The use of alcohol does not decrease the chances of sustained virologic response (SVR) among patients initiating direct-acting antiviral (DAA) therapy for chronic hepatitis C virus infection, according to a study published in September in JAMA Network Open.
Sustained virologic response means that the hepatitis C virus is not detected in the blood 12 weeks or more after completing treatment–something that in almost all cases means that the virus has been cured.
Dr Emily J. Cartwright from the Atlanta Veterans Affairs Medical Center and her colleagues evaluated whether alcohol use at DAA treatment initiation is associated with a decreased likelihood of SVR. The extremely wide-ranging analysis included almost 70,000 patients with chronic hepatiitis C who started DAA therapy between the start of 2014 and midway through 2018.

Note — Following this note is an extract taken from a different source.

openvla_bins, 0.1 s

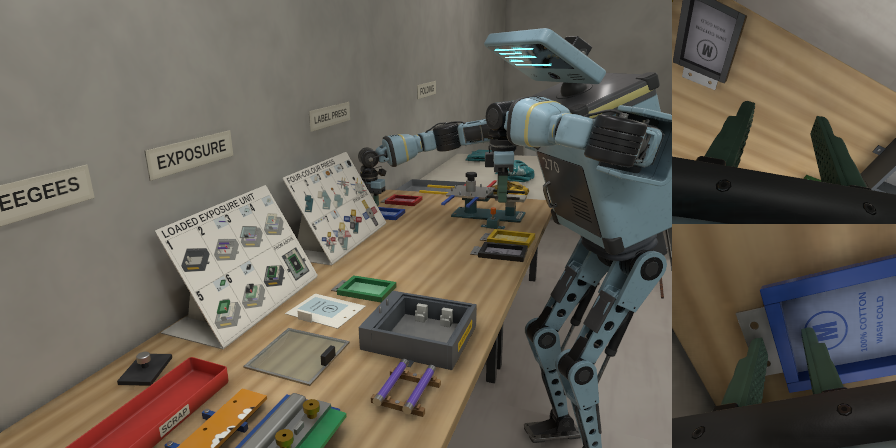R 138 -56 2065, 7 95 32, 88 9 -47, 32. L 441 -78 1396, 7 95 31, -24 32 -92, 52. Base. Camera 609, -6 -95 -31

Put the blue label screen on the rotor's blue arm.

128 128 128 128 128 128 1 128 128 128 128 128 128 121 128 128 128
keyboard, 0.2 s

The researchers found that 94.4 per cent of patients achieved SVR. Overall, 46.6 per cent of participants were abstinent and not considered alcoholics, 13.3 per cent were abstinent but had lived with alcoholism, 19.4 per cent had lower-risk consumption, 4.5 per cent had moderate-risk consumption, and 16.2 per cent had high-risk consumption, including alcoholics who were drinking heavily.
Remarkably, there was no difference in SVR across alcohol use categories, even for patients with high-risk consumption, when adjusted for other factors. Furthermore, there was also no interaction by stage of hepatic fibrosis.
“These findings suggest that restricting access to DAA therapy on the basis of alcohol use creates an unnecessary barrier for patients and challenges HCV elimination goals,” the authors write. Based on this research, the argument for DAA therapy being made available to everyone living with hepatitis C becomes even stronger.
In Australia, DAA treatment for hepatitis C is available on the Pharmaceutical Benefits Scheme, and has a cure rate of over 95 per cent.